Re: MarshalException after upgrading to 2.1.6

2015-06-11 Thread Tom van den Berge
Sure!

I just opened https://issues.apache.org/jira/browse/CASSANDRA-9582



On Thu, Jun 11, 2015 at 5:27 PM, Tyler Hobbs ty...@datastax.com wrote:

 Can you open a JIRA ticket with details and the schema for that table
 here? https://issues.apache.org/jira/browse/CASSANDRA

 On Thu, Jun 11, 2015 at 9:23 AM, Tom van den Berge t...@drillster.com
 wrote:

 I've upgraded a node from 2.0.10 to 2.1.6. Before taking down the node,
 I've run nodetool upgradesstables and nodetool scrub.

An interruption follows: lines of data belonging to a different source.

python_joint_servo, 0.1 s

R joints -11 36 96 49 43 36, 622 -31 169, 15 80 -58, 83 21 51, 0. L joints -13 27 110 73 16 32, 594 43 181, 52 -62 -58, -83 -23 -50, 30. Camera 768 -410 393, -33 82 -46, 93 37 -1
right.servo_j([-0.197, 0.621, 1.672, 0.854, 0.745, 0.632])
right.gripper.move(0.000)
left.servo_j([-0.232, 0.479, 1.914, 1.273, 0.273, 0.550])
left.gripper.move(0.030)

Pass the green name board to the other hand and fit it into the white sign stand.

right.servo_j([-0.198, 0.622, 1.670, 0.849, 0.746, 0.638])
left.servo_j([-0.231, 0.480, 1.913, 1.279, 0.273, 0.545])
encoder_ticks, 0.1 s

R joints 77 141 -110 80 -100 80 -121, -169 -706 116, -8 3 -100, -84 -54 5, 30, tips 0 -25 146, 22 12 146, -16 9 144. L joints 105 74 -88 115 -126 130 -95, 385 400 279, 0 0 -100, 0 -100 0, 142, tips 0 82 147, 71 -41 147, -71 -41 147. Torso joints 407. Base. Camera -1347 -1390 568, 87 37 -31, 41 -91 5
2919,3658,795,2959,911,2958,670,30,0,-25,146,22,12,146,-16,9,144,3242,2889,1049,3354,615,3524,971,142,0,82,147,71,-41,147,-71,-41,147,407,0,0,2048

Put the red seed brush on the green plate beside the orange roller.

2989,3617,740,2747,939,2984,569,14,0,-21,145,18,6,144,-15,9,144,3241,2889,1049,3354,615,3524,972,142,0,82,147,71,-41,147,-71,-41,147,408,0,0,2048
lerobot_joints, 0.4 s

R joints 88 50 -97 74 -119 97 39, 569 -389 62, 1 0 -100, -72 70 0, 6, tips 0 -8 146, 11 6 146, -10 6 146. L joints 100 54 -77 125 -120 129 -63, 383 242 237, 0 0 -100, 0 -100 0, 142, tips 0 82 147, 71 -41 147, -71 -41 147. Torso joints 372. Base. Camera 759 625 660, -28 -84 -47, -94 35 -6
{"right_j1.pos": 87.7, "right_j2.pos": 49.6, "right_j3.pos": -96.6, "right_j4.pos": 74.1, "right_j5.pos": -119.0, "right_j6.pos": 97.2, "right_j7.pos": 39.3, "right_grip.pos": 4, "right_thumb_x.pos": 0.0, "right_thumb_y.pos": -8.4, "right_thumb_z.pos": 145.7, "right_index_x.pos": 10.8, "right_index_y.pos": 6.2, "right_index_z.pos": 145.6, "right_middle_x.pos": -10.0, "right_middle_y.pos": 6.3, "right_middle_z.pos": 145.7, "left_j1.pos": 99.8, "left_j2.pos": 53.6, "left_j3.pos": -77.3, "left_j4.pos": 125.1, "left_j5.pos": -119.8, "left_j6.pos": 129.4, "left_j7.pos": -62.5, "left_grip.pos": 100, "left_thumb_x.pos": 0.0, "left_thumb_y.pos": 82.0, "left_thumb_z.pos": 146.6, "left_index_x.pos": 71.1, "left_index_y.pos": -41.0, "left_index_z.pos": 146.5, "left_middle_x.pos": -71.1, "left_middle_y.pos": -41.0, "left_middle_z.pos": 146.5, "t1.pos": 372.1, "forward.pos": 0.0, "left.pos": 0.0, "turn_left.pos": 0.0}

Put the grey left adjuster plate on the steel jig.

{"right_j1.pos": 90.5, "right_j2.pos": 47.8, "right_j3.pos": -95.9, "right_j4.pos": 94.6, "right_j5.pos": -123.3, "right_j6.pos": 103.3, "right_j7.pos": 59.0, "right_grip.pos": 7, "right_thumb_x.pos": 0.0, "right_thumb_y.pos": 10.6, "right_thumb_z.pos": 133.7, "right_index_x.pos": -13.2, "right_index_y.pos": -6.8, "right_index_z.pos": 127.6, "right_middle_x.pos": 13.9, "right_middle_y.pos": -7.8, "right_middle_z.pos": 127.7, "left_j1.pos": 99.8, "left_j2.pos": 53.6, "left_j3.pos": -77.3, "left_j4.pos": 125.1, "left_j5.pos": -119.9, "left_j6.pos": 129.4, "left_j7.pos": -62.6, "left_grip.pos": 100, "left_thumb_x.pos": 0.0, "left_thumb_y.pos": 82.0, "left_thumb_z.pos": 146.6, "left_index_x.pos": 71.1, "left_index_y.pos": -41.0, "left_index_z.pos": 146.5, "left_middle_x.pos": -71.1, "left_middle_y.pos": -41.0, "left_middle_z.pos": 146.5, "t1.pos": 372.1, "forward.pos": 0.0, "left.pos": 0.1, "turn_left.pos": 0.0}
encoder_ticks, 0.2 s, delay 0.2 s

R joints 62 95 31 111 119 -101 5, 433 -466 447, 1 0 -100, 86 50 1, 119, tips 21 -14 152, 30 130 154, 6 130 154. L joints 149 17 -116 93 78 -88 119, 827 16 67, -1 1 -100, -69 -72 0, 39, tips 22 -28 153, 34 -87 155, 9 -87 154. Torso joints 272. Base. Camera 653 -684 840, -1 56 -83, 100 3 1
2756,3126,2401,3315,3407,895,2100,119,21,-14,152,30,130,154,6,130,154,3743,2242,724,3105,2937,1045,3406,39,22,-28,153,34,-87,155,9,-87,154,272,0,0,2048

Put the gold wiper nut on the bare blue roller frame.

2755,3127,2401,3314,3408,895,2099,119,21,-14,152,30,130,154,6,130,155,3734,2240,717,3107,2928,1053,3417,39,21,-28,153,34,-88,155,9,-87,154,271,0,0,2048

 When starting up the node with 2.1.6, I'm getting a MarshalException
 (stacktrace included below). For some reason, it seems that C* is trying to
 convert a text value from the column 'currencyCode' to a UUID, which it
 isn't.
 I've had similar errors for two other columns as well, which I could work
 around by dropping the table, since it wasn't used anymore.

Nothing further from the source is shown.